1.2 Definitions - The following terms have these meanings in these By-laws:
a) Act – the Ontario Corporations Act or any successor legislation.
b) Auditor – an individual appointed by the Members at the Annual Meeting to
audit the books, accounts, and records of the Corporation for a report to the
Members at the next Annual Meeting in accordance with the Act.
c) Board – the Board of Directors of the Corporation.
d) Corporation – the Lancaster and District Curling Club Inc.
e) Days – days including weekends and holidays.

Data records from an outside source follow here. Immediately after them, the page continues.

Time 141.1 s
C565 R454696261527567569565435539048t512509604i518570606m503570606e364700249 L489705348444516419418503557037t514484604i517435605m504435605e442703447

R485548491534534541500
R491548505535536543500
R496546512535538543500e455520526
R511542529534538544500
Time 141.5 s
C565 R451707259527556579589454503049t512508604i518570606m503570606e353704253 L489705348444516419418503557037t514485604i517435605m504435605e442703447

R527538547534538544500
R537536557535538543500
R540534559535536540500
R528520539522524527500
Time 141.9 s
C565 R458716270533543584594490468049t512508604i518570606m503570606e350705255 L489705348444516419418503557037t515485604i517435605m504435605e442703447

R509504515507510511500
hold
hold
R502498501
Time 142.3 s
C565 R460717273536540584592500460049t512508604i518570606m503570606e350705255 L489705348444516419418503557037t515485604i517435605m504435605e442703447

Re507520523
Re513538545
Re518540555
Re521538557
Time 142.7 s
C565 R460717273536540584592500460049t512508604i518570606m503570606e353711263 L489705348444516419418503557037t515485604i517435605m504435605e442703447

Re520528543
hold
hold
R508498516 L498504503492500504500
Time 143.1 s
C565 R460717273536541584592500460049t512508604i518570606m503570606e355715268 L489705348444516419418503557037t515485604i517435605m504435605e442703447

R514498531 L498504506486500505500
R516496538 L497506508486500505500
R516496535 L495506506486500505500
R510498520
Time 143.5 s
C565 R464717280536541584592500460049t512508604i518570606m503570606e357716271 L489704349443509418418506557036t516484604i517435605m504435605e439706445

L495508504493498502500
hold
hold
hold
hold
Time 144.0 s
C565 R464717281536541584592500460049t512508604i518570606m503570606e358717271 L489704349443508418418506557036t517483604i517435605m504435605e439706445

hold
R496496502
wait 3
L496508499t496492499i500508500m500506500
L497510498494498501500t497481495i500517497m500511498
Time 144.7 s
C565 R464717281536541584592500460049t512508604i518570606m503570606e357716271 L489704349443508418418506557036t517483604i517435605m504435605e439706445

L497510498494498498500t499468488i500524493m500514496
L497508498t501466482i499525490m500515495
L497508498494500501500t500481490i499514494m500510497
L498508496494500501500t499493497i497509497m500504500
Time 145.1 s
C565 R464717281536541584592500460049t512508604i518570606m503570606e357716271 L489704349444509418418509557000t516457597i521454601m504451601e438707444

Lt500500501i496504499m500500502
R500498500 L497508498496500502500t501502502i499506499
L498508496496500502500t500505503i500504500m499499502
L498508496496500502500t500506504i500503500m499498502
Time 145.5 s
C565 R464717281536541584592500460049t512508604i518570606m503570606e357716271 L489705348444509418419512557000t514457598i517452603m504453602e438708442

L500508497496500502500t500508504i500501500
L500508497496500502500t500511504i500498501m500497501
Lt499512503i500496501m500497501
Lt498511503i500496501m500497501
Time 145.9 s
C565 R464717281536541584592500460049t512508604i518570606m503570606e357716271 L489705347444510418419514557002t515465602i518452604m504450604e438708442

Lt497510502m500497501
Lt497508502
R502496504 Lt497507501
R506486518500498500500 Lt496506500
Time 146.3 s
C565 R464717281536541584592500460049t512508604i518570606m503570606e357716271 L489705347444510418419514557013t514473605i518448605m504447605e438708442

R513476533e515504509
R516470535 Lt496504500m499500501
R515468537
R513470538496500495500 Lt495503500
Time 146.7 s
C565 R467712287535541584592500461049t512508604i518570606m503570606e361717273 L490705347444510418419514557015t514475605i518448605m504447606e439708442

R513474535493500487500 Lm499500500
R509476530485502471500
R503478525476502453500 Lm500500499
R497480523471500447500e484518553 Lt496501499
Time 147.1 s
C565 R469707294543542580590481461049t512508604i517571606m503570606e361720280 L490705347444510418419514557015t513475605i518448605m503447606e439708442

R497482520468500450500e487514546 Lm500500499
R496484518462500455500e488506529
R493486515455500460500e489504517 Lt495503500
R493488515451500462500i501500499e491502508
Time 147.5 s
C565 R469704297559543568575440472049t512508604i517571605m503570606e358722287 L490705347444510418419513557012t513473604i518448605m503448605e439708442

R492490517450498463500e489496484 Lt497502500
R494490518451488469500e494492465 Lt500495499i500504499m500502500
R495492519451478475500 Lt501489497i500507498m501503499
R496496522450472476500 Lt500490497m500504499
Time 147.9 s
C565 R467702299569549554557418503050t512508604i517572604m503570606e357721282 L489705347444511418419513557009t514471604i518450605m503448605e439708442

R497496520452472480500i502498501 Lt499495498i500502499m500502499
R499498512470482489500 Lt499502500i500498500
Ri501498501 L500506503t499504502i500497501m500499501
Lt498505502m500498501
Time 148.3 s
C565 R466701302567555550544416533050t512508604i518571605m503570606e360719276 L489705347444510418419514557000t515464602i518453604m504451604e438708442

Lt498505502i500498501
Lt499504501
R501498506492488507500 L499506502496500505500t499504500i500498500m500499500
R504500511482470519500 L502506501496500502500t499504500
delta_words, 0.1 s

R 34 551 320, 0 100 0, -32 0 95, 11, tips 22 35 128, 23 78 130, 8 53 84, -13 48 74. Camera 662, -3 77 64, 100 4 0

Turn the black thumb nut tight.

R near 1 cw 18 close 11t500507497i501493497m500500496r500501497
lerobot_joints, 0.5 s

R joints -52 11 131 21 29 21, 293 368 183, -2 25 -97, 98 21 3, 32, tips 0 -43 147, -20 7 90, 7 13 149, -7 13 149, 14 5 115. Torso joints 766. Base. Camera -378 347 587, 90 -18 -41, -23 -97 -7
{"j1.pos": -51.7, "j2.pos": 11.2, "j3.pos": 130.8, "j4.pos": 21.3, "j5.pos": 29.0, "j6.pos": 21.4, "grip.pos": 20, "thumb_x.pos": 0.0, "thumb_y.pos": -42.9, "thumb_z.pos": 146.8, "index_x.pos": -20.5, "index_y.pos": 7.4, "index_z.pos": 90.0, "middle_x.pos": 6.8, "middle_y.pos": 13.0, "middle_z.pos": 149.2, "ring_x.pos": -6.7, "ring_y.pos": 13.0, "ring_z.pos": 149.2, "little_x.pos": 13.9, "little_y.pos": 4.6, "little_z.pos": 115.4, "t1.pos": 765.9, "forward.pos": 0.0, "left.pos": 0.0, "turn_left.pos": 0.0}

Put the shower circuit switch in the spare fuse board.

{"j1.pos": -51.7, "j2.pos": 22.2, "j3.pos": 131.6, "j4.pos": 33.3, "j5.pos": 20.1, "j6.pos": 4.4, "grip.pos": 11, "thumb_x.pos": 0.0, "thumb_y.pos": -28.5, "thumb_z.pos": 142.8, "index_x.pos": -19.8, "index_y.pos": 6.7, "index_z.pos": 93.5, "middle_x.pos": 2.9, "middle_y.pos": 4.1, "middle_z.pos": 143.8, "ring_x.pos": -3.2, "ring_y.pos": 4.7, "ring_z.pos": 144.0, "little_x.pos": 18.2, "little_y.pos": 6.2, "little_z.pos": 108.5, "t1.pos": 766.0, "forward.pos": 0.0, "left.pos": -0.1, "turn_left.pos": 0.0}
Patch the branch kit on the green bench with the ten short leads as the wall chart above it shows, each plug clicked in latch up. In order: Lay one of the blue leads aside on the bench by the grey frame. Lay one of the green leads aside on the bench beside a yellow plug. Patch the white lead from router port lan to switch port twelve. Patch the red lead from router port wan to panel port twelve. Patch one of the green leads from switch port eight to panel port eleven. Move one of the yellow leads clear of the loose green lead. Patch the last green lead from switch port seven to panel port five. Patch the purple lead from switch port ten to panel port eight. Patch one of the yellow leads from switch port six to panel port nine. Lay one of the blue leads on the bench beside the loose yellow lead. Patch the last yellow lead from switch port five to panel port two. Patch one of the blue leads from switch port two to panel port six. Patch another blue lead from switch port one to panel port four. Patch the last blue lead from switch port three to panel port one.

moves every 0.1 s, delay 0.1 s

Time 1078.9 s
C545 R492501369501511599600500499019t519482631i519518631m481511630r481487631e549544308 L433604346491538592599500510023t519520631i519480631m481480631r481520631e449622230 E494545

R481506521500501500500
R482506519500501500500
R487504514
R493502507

f) Director – an individual elected or appointed to serve on the Board pursuant to
these By-laws.
g) Officer – an individual elected or appointed to serve as an Officer of the
Corporation pursuant to these By-laws.
h) Ordinary Resolution – a resolution passed by a majority of the votes cast on that
resolution.
i) Special Resolution – a resolution passed by not less than two-thirds of the votes
cast on that resolution.
j) Seal – an impression whereof is stamped in the margin hereof, shall be the
Corporate seal of the club.
1.3 Registered Office – The registered office of the Corporation will be located within the
Province of Ontario.
1.4 Corporate Seal - The Corporation may have a corporate seal, which may be adopted and
may be changed by Ordinary Resolution of the Board.
1.5 No Gain for Members – The Corporation will be carried on without the purpose of gain
for its Members and any profits or other accretions to the Corporation will be used in
promoting its objects.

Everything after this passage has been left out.